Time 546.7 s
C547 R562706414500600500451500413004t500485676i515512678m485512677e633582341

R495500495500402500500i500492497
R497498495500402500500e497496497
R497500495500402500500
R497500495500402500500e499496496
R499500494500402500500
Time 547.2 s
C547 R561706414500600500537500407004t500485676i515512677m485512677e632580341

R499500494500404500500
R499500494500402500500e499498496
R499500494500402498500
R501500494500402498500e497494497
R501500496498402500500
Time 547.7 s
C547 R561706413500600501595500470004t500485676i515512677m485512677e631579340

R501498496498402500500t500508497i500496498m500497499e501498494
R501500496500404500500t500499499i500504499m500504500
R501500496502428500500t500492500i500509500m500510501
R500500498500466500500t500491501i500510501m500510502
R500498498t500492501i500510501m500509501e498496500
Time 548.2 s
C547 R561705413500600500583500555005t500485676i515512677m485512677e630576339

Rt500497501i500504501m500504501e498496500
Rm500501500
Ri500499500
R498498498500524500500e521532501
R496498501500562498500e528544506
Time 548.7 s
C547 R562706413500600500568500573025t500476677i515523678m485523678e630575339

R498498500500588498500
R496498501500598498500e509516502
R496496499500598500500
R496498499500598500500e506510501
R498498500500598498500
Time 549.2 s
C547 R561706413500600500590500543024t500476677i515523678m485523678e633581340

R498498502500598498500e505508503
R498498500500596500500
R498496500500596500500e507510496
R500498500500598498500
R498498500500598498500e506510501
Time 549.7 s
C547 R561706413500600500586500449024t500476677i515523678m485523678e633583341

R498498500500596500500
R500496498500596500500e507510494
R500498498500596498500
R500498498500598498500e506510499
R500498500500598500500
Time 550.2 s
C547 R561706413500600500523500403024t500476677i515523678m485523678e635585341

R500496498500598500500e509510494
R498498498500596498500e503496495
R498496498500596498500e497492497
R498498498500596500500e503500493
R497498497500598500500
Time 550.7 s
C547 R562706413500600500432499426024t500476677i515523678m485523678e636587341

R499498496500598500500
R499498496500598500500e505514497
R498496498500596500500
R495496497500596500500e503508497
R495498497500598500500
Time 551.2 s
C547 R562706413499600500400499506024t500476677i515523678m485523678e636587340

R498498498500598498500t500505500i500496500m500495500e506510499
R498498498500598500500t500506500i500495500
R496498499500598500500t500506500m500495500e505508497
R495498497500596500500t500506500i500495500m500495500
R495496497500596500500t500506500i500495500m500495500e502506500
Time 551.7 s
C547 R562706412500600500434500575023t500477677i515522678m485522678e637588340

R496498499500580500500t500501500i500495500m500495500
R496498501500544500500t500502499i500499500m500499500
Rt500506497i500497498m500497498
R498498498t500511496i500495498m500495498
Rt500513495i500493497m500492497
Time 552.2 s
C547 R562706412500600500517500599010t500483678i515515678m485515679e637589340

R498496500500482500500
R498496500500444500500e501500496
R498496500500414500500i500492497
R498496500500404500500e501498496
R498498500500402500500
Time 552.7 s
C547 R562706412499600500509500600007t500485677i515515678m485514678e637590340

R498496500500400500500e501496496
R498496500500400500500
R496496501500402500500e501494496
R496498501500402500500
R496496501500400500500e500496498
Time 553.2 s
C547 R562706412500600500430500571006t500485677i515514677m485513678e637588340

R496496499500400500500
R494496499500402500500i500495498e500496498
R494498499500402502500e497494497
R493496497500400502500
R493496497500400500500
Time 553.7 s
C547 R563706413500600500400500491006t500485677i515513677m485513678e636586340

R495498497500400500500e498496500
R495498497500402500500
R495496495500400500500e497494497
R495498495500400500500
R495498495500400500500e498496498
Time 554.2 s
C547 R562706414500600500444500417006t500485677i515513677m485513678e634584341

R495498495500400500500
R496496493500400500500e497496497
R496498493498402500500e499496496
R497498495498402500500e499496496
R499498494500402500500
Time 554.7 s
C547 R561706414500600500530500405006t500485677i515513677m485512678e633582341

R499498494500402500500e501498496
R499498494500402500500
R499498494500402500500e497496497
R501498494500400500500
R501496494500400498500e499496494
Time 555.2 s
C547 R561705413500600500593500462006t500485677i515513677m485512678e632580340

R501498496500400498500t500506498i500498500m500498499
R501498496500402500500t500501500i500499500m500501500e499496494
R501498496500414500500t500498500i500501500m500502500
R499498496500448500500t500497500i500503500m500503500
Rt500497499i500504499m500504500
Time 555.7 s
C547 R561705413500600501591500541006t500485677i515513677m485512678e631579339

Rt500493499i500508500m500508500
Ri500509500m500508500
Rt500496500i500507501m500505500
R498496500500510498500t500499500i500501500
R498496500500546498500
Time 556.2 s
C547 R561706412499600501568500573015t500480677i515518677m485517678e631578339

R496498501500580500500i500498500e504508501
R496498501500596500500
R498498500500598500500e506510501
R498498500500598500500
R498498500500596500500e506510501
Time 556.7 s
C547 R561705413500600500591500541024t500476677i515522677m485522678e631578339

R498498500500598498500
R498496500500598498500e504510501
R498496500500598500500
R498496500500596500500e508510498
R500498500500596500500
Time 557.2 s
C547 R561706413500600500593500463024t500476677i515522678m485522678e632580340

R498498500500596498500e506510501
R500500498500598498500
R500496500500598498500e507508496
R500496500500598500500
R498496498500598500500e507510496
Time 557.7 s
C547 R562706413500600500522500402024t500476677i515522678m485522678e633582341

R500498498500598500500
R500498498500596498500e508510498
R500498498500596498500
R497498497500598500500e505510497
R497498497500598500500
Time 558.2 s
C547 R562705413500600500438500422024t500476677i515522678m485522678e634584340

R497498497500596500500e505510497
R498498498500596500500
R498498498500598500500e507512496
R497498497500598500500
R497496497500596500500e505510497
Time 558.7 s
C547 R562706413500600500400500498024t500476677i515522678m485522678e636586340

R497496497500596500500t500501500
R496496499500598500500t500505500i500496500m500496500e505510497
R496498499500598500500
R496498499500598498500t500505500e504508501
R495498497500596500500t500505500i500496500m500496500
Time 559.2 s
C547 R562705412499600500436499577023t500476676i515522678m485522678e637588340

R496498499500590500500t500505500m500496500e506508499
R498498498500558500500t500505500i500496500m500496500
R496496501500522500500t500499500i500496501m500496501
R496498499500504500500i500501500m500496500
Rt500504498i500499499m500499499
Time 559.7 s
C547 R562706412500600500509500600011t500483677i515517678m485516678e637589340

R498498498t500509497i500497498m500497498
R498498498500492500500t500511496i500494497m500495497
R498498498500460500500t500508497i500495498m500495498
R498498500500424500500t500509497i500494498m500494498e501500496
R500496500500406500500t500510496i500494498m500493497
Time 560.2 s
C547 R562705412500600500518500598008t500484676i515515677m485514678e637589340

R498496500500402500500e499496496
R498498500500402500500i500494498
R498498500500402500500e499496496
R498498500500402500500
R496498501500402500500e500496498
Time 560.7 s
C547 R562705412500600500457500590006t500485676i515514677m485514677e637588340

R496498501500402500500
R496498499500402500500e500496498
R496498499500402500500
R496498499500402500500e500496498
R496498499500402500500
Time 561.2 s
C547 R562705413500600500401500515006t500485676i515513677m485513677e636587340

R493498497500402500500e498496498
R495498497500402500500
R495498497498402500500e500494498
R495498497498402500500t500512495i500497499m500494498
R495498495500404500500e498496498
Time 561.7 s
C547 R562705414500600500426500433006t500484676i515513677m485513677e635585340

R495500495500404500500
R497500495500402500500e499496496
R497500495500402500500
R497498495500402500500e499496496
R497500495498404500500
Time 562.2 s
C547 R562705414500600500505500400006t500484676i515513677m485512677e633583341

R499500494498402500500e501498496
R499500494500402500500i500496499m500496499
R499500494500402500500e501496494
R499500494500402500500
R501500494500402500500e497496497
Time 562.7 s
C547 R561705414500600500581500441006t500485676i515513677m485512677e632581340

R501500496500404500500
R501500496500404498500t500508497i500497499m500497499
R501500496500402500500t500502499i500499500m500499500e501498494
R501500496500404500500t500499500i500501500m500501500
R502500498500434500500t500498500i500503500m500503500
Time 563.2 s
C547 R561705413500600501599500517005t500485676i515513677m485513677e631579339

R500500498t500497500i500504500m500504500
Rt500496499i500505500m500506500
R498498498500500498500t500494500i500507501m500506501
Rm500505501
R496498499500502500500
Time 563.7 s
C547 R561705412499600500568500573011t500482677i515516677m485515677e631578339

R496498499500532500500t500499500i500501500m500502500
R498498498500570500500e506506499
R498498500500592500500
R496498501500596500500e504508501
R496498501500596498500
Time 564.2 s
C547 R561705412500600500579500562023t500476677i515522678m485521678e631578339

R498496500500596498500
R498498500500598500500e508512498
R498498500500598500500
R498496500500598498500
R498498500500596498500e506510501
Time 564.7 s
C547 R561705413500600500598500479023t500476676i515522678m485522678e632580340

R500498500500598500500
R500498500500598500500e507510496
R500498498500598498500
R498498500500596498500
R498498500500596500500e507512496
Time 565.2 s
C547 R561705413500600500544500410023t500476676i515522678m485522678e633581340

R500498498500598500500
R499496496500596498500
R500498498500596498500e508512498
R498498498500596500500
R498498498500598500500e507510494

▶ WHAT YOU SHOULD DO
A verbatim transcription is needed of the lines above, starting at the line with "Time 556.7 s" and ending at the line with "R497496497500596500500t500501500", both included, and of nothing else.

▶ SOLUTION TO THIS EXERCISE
Time 556.7 s
C547 R561705413500600500591500541024t500476677i515522677m485522678e631578339

R498498500500598498500
R498496500500598498500e504510501
R498496500500598500500
R498496500500596500500e508510498
R500498500500596500500
Time 557.2 s
C547 R561706413500600500593500463024t500476677i515522678m485522678e632580340

R498498500500596498500e506510501
R500500498500598498500
R500496500500598498500e507508496
R500496500500598500500
R498496498500598500500e507510496
Time 557.7 s
C547 R562706413500600500522500402024t500476677i515522678m485522678e633582341

R500498498500598500500
R500498498500596498500e508510498
R500498498500596498500
R497498497500598500500e505510497
R497498497500598500500
Time 558.2 s
C547 R562705413500600500438500422024t500476677i515522678m485522678e634584340

R497498497500596500500e505510497
R498498498500596500500
R498498498500598500500e507512496
R497498497500598500500
R497496497500596500500e505510497
Time 558.7 s
C547 R562706413500600500400500498024t500476677i515522678m485522678e636586340

R497496497500596500500t500501500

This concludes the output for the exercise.